Gaining an additional qualification either as an optional added year in a 5 year course or as part of a 6 year course has some advantages. A BSc would normally take 3 years to achieve but is only 1 year when done like this and is ideal for people who wish to pursue a research career or academic career or have a specialist interest. If you are able to choose the additional qualification and area then it can be done in an area of interest e.g. Global health, Management, Zoology, Medical Ethics, Psychology, Medical Physics and Biomedical Engineering etc. It also gives you some additional points for applying to the foundation programme which is what medical graduates apply to in order choose the hospital they would like to work. However, this is only a small number of points and will provide only a small advantage which can easily be compensated for in other ways. Some people also enjoy the change from their Medical degree. Disadvantages include the extra year it will take before qualification, the potential lost earnings you could have made in that time and additional expenses incurred.

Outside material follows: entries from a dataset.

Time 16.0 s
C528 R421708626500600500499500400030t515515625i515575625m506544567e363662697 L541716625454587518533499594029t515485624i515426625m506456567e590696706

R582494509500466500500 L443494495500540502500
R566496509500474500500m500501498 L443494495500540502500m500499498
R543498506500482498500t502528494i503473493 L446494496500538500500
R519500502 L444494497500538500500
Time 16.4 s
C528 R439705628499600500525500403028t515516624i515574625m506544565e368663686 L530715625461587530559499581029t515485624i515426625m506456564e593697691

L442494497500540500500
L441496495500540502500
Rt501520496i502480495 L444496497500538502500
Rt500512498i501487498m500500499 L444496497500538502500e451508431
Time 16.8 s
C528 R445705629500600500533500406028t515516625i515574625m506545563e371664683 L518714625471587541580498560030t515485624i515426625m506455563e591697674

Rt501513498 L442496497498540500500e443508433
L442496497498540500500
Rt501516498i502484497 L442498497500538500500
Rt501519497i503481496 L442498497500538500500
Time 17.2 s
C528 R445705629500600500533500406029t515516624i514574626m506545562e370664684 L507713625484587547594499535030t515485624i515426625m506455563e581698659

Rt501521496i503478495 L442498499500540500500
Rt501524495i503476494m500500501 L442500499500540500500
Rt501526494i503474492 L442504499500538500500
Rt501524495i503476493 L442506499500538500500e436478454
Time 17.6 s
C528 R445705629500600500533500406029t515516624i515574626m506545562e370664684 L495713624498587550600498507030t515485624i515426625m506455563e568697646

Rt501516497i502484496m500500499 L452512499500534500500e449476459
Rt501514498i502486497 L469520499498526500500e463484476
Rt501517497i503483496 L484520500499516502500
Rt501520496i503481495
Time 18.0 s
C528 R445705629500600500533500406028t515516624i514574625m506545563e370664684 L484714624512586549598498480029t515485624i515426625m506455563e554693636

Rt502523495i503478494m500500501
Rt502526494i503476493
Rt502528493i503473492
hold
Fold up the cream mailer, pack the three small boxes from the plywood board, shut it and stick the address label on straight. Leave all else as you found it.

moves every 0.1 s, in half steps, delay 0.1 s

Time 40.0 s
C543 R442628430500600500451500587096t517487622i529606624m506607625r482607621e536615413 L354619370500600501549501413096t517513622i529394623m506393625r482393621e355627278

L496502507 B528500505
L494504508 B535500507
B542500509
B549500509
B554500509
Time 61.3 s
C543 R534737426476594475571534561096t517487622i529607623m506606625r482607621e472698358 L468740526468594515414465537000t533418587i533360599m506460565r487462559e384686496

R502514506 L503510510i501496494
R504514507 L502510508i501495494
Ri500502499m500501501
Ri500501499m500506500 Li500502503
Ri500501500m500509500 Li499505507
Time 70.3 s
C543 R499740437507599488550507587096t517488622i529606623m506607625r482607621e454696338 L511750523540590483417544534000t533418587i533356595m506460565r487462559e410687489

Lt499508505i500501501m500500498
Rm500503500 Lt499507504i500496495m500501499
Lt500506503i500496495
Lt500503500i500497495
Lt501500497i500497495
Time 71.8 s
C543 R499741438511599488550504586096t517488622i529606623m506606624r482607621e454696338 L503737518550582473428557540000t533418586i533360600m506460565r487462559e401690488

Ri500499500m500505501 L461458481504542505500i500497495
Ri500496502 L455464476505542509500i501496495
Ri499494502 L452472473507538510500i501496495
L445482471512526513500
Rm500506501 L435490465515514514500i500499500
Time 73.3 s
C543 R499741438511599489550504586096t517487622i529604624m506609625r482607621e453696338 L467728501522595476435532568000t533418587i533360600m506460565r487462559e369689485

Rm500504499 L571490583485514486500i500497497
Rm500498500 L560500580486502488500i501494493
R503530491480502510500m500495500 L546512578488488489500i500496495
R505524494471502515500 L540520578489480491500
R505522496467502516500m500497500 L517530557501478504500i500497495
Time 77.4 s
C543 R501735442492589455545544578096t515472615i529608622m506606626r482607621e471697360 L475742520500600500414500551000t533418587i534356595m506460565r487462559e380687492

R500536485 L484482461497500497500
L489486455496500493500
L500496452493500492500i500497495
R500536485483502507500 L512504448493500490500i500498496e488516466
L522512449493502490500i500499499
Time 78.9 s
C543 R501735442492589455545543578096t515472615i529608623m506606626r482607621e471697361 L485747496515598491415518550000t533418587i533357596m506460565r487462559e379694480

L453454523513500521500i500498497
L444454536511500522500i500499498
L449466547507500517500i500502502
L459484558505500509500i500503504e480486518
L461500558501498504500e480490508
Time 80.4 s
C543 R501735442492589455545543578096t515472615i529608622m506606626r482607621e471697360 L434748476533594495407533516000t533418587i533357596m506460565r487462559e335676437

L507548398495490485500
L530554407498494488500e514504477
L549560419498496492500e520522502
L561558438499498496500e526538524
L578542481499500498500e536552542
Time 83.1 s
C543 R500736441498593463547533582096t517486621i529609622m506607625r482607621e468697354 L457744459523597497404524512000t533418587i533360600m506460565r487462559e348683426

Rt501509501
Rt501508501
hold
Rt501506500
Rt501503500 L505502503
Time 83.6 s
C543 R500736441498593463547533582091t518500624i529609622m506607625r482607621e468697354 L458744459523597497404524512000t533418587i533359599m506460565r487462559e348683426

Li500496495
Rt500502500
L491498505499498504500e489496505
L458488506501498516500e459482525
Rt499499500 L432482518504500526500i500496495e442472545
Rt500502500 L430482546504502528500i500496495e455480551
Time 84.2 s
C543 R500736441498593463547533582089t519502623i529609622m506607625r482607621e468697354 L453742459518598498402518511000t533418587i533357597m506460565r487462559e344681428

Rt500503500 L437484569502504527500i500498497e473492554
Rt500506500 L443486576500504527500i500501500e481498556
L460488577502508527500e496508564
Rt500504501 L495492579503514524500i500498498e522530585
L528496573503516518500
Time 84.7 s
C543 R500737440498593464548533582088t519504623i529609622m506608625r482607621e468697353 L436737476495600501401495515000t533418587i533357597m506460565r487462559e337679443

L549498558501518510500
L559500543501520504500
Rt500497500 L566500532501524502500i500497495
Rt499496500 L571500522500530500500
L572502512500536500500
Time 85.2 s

Medicine with preliminary/ foundation year

Several universities offer this type of degree and it is usually aimed at applicants with excellent grades but not in the correct science subjects needed to enter directly into a typical 5 year medical degree. The medical degree is not actually 6 years long it is 5 years long but before starting the typical 5 year medical degree the students will need to complete a foundation/preliminary year. This year typically focuses on teaching basic maths and sciences and successful completion means that they then enter typical 5 year Medical degree.

Medicine with a gateway year/Extended Medical degrees

This is a relatively new initiative to widen participation to Medicine but has strict criteria for eligibility. This is aimed at students with high potential and ability but whose socio-economic situations have presented a barrier to entry. For example students from very poor performing schools with low entry rates into university. The reason they are a year longer is because of two main possibilities. The first possibility is because like the above example of Medicine with a foundation year, the medical degree is actually 5 years long but before students enter the 5 year medical course they complete a gateway year designed to further develop knowledge of the sciences and maths. The second possibility is because the medical degree itself is stretched out so that Medicine can be taught in a more graduated way.

The length of any of the above 4, 5 or 6 year courses could be extended even further for example due to maternity leave, studying part time, illness, having to repeat a year due to failed exams etc.